I guess its safe to assume that in a locked state, apps can't communicate between spaces. However i'm not so sure anymore what is actually the case in a unlocked state.
This is based on AOSP, and the implementation in GOS might be slighty different, i.e. more secured.
@Graphene1 Apologies, i should take back that 'no'. I hope a developer can chime in and give a definitive answer.
- Edited
r134a The information I have is that apps cannot communicate between private space and main profile at all, like for separate user profiles, except for three things:
- Clipboard is shared between private space and main profile.
- There is some means of granting apps access to files in the other profile, in a secure and private fashion, using file picker and similar. Meaning you as user must approve it before the app gets any access at all.

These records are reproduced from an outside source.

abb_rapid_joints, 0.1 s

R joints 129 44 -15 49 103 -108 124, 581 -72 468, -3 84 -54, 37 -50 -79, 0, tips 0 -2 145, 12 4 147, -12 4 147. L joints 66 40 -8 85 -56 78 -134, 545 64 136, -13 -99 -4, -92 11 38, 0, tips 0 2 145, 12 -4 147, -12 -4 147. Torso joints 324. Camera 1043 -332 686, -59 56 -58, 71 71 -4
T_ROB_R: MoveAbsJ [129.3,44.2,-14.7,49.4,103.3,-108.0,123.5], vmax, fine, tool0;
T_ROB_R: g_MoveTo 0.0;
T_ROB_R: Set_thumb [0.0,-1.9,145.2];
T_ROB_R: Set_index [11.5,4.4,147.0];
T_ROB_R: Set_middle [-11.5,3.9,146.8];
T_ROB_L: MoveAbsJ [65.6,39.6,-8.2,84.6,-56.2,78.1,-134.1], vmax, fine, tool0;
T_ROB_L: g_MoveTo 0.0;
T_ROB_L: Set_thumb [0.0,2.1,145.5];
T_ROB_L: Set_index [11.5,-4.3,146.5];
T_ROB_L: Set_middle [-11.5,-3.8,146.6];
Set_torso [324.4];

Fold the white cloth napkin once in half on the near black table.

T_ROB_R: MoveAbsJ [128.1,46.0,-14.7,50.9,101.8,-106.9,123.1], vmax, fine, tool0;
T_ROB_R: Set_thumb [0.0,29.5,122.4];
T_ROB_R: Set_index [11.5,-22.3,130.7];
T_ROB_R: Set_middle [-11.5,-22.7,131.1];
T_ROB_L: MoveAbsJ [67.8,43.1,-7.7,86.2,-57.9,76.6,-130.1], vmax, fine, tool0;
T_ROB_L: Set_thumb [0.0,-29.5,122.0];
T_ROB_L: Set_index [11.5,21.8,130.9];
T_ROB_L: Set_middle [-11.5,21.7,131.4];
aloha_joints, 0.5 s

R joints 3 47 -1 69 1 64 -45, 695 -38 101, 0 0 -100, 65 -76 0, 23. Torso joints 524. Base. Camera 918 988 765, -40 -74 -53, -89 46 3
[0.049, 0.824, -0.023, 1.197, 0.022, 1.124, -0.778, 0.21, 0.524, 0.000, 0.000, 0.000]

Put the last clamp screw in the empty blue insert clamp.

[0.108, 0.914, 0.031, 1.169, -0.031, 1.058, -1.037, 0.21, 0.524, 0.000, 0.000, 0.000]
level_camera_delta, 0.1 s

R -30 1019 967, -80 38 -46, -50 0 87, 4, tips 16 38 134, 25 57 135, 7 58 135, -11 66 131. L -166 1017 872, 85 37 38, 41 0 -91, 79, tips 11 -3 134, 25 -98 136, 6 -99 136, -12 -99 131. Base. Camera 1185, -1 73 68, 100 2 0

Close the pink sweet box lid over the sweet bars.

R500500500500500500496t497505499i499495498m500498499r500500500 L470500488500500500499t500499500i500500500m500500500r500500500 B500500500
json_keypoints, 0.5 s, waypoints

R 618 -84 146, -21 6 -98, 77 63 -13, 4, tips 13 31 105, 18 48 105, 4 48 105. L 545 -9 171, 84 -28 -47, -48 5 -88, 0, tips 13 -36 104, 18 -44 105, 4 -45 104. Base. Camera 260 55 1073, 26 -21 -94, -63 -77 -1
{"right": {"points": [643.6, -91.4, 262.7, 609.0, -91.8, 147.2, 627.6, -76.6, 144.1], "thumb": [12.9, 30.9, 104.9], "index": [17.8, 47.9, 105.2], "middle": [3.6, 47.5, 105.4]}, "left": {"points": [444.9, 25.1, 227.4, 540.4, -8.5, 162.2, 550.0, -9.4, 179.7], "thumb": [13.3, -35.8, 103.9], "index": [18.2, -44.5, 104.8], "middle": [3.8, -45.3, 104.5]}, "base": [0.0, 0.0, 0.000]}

- Files can be transferred between profiles in some manner by you as the user, but not by apps.
Apps in the private space show up in a separate container in the launcher, and are hidden from the recents view, notifications, settings, and from other apps when the private space is locked.
r134a Hmm, only when locked?
I feel like this might be an important distinction.
Thinking about this from Google's perspective, they would probably want apps in the private space to be able to communicate with Play Services in the owner profile. If that is the only exception, that is probably prevented on GrapheneOS by running Play Services in the sandbox.
Or would they design the feature in a way that communication is enabled with any app in the owner profile when the Private Space is unlocked?
The developer docs seem to emphasize the use-case of keeping apps hidden from shoulder surfers, snoopers, or someone borrowing your phone, which is probably not the primary concern of GrapheneOS users.
The description sounds the same as the existing "work profile" feature. So: apps can't see each other across profiles and all data (e.g. files, contacts) are separate, but it is possible to manually share some data (e.g. you can make a screenshot and then "share" it with an app in the private space)
Apps in the private space show up in a separate container in the launcher, and are hidden from the recents view, notifications, settings, and from other apps when the private space is locked.
Do u know if apps in main profile can 'see' apps in private space when private space is unlocked?